Diese willigte trotz Trennungsschmerz sofort ein und brachte uns ihren Schützling „Hermann“ vorbei um sich auch von den Haltungsbedingungen zu überzeugen.

Hörnchen Hermann hatte noch einige Zeit Probleme mit hartnäckigem Durchfall, den wir aber dann schnell in den Griff bekamen.

Die beiden waren überglücklich nun nicht mehr allein zu sein und genossen ihre Kuschelzeiten zu zweit.

In der Pflegestelle vergingen nun einige Wochen der schlaflosen Nächte, da die kleinen Babys noch alle zwei bis drei Stunden mit einer Spritze gefüttert werden mussten. Im Anschluss daran stand minutenlanges Bäuchlein reiben um die Verdauung anzuregen und zum Harnabsatz mussten die Hörnchen dann auch noch animiert werden.

Tage später war die Pflegemutter mit ihrem Hund wegen einer verletzten Kralle beim Tierarzt und erzählte unter anderem auch von ihren „süßen Gästen“.

Diese Information nahm der Tierarzt zum Anlass wenige Tage später anzurufen um ein drittes Hörnchen zu Vermitteln.

„Crash“ das dritte Hörnchen wurde von zwei Findern aus Ickern zum Tierarzt gebracht und nach eingehender Untersuchung sollte nun auch dieses Tier ein neues Zuhause finden.

Im Verlauf der nächsten Tage stellte sich jedoch nun heraus, dass das letzte Hörnchenmädchen am schlimmsten dran war. Es hatte einen stark geschwollenen Kopf, ein lädiertes Auge, weinte die erste Nacht regelrecht und musste immerzu niesen was jedoch dem Sturz zuzuschreiben war. Fressen wollte es auch nicht. Es folgten noch einige Tierarztbesuche in den darauffolgenden Tagen und Gott sei Dank schlugen die Medikamente sehr schnell an und es ging ihr immer besser.

Am 22.05.2017 konnten alle drei Sorgenkinder in eine Auswilderungsvoliere übergeben werden.
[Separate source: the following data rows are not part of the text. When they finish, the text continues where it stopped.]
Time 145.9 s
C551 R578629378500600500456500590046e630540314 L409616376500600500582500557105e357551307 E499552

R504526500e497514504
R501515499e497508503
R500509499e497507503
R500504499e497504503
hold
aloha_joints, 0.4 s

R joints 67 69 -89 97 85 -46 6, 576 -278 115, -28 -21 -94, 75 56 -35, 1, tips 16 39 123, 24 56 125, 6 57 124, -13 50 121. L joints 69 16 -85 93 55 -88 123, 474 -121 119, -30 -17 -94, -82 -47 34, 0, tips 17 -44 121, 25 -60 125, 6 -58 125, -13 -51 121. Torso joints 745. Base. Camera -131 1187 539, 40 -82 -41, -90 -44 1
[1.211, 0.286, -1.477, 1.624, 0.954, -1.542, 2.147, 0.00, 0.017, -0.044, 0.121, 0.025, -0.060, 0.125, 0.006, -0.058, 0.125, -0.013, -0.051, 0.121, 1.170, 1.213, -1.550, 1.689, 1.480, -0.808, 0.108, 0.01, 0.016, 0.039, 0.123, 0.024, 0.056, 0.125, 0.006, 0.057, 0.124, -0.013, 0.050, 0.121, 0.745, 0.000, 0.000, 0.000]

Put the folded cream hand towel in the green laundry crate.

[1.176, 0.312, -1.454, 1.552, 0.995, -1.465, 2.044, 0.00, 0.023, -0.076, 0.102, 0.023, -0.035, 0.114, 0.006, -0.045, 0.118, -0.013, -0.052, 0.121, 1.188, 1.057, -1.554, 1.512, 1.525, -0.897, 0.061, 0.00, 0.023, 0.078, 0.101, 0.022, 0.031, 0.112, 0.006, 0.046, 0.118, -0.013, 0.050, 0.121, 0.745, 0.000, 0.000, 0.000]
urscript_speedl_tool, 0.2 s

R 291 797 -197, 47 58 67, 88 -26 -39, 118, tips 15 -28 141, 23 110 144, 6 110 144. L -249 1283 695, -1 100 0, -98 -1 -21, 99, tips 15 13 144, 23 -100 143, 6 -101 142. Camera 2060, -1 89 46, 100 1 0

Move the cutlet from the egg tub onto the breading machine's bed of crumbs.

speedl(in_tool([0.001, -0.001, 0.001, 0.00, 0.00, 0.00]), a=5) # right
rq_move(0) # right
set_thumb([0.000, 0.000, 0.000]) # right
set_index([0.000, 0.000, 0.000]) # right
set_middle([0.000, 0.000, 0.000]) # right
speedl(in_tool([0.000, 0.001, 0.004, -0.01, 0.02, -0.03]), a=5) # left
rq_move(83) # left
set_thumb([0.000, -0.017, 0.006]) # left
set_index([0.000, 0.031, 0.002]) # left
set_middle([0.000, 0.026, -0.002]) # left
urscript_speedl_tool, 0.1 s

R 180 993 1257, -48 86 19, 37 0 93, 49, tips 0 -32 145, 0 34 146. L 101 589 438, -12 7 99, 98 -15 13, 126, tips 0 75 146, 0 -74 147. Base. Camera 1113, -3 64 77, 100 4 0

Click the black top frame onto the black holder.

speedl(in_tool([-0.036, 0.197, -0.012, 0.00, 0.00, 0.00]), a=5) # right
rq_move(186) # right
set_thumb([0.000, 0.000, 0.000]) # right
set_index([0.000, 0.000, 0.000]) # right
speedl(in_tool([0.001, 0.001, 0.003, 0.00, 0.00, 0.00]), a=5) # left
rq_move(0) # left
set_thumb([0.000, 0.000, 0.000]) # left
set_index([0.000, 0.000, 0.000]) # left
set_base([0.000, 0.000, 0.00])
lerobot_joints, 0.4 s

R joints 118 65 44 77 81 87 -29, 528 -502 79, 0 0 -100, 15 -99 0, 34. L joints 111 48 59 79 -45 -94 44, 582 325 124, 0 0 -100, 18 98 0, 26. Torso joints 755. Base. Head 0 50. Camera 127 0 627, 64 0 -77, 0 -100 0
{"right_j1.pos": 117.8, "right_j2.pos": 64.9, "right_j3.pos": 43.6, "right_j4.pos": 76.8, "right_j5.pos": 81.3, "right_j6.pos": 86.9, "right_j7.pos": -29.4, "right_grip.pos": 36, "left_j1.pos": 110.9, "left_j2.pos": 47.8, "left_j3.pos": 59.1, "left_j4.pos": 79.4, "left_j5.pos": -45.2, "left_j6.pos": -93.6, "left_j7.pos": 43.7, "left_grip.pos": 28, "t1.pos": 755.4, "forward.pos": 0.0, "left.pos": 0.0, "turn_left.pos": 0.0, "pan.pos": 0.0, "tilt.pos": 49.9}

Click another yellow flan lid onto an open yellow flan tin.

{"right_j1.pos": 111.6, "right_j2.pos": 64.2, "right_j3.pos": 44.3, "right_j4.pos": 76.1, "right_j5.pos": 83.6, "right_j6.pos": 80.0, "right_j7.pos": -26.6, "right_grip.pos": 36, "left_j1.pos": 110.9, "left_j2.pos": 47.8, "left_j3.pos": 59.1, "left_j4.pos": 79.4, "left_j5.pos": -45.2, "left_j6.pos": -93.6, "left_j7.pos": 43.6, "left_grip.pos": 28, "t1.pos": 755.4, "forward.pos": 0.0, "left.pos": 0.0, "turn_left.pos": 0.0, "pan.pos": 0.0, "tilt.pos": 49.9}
In einer liebevoll hergerichteten Außenvoliere im „Grünen“ werden die kleinen Racker wieder vom Menschen entwöhnt und auf ein Leben in Freiheit vorbereitet.

Sie verbleiben dort nun bis sie etwa ein halbes Jahr alt sind und können dann den Weg in die endgültige Freiheit gehen.